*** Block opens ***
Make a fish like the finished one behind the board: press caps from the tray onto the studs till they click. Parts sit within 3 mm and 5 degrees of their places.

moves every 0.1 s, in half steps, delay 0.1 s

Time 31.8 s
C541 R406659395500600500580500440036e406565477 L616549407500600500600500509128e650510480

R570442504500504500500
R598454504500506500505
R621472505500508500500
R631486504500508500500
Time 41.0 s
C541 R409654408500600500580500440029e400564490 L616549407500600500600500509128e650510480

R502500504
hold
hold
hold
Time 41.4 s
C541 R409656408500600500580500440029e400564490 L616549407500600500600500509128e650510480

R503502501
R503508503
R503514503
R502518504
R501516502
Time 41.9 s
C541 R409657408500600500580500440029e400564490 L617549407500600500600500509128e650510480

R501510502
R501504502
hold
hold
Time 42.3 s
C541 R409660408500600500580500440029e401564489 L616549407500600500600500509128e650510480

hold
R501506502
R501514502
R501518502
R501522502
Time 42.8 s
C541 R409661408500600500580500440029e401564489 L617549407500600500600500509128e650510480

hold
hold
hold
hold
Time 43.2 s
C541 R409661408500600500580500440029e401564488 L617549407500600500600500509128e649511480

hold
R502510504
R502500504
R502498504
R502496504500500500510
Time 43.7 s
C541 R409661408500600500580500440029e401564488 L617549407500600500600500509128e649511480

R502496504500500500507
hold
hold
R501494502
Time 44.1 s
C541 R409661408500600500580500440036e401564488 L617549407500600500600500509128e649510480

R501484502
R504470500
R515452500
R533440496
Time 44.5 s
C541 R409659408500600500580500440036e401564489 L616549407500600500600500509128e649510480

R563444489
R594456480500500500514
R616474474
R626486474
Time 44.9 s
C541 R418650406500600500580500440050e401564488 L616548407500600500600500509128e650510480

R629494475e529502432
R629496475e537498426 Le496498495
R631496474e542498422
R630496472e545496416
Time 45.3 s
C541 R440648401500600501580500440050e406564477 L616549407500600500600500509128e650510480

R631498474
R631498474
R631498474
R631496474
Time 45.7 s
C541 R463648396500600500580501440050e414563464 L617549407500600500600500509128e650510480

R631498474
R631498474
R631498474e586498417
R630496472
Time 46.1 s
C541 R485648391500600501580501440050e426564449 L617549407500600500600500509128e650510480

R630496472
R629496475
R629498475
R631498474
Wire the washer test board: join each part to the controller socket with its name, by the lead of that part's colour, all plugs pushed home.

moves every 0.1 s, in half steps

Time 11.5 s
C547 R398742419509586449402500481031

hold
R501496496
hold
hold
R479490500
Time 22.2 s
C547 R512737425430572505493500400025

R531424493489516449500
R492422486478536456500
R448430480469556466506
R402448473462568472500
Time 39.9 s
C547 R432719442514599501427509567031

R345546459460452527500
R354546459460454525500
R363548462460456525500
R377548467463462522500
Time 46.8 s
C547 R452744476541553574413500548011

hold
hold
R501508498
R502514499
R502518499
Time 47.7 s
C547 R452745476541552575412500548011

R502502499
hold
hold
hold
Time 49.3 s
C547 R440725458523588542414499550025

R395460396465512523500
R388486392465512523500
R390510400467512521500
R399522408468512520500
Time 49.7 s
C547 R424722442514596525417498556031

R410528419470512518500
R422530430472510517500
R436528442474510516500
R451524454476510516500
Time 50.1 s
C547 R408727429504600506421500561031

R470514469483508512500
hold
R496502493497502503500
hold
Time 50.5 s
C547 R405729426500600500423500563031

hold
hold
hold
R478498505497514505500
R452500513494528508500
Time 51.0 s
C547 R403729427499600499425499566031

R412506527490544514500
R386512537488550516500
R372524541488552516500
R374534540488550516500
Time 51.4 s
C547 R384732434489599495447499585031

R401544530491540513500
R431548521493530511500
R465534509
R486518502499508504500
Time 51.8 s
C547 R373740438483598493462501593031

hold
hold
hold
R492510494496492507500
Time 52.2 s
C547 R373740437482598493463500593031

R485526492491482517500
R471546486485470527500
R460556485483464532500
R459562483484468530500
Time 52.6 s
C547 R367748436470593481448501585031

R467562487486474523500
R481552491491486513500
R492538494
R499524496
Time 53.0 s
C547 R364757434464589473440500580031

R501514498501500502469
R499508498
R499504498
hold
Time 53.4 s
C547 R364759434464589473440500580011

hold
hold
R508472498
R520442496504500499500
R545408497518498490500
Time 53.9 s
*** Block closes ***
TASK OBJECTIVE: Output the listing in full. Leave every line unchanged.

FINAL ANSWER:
Make a fish like the finished one behind the board: press caps from the tray onto the studs till they click. Parts sit within 3 mm and 5 degrees of their places.

moves every 0.1 s, in half steps, delay 0.1 s

Time 31.8 s
C541 R406659395500600500580500440036e406565477 L616549407500600500600500509128e650510480

R570442504500504500500
R598454504500506500505
R621472505500508500500
R631486504500508500500
Time 41.0 s
C541 R409654408500600500580500440029e400564490 L616549407500600500600500509128e650510480

R502500504
hold
hold
hold
Time 41.4 s
C541 R409656408500600500580500440029e400564490 L616549407500600500600500509128e650510480

R503502501
R503508503
R503514503
R502518504
R501516502
Time 41.9 s
C541 R409657408500600500580500440029e400564490 L617549407500600500600500509128e650510480

R501510502
R501504502
hold
hold
Time 42.3 s
C541 R409660408500600500580500440029e401564489 L616549407500600500600500509128e650510480

hold
R501506502
R501514502
R501518502
R501522502
Time 42.8 s
C541 R409661408500600500580500440029e401564489 L617549407500600500600500509128e650510480

hold
hold
hold
hold
Time 43.2 s
C541 R409661408500600500580500440029e401564488 L617549407500600500600500509128e649511480

hold
R502510504
R502500504
R502498504
R502496504500500500510
Time 43.7 s
C541 R409661408500600500580500440029e401564488 L617549407500600500600500509128e649511480

R502496504500500500507
hold
hold
R501494502
Time 44.1 s
C541 R409661408500600500580500440036e401564488 L617549407500600500600500509128e649510480

R501484502
R504470500
R515452500
R533440496
Time 44.5 s
C541 R409659408500600500580500440036e401564489 L616549407500600500600500509128e649510480

R563444489
R594456480500500500514
R616474474
R626486474
Time 44.9 s
C541 R418650406500600500580500440050e401564488 L616548407500600500600500509128e650510480

R629494475e529502432
R629496475e537498426 Le496498495
R631496474e542498422
R630496472e545496416
Time 45.3 s
C541 R440648401500600501580500440050e406564477 L616549407500600500600500509128e650510480

R631498474
R631498474
R631498474
R631496474
Time 45.7 s
C541 R463648396500600500580501440050e414563464 L617549407500600500600500509128e650510480

R631498474
R631498474
R631498474e586498417
R630496472
Time 46.1 s
C541 R485648391500600501580501440050e426564449 L617549407500600500600500509128e650510480

R630496472
R629496475
R629498475
R631498474
Wire the washer test board: join each part to the controller socket with its name, by the lead of that part's colour, all plugs pushed home.

moves every 0.1 s, in half steps

Time 11.5 s
C547 R398742419509586449402500481031

hold
R501496496
hold
hold
R479490500
Time 22.2 s
C547 R512737425430572505493500400025

R531424493489516449500
R492422486478536456500
R448430480469556466506
R402448473462568472500
Time 39.9 s
C547 R432719442514599501427509567031

R345546459460452527500
R354546459460454525500
R363548462460456525500
R377548467463462522500
Time 46.8 s
C547 R452744476541553574413500548011

hold
hold
R501508498
R502514499
R502518499
Time 47.7 s
C547 R452745476541552575412500548011

R502502499
hold
hold
hold
Time 49.3 s
C547 R440725458523588542414499550025

R395460396465512523500
R388486392465512523500
R390510400467512521500
R399522408468512520500
Time 49.7 s
C547 R424722442514596525417498556031

R410528419470512518500
R422530430472510517500
R436528442474510516500
R451524454476510516500
Time 50.1 s
C547 R408727429504600506421500561031

R470514469483508512500
hold
R496502493497502503500
hold
Time 50.5 s
C547 R405729426500600500423500563031

hold
hold
hold
R478498505497514505500
R452500513494528508500
Time 51.0 s
C547 R403729427499600499425499566031

R412506527490544514500
R386512537488550516500
R372524541488552516500
R374534540488550516500
Time 51.4 s
C547 R384732434489599495447499585031

R401544530491540513500
R431548521493530511500
R465534509
R486518502499508504500
Time 51.8 s
C547 R373740438483598493462501593031

hold
hold
hold
R492510494496492507500
Time 52.2 s
C547 R373740437482598493463500593031

R485526492491482517500
R471546486485470527500
R460556485483464532500
R459562483484468530500
Time 52.6 s
C547 R367748436470593481448501585031

R467562487486474523500
R481552491491486513500
R492538494
R499524496
Time 53.0 s
C547 R364757434464589473440500580031

R501514498501500502469
R499508498
R499504498
hold
Time 53.4 s
C547 R364759434464589473440500580011

hold
hold
R508472498
R520442496504500499500
R545408497518498490500
Time 53.9 s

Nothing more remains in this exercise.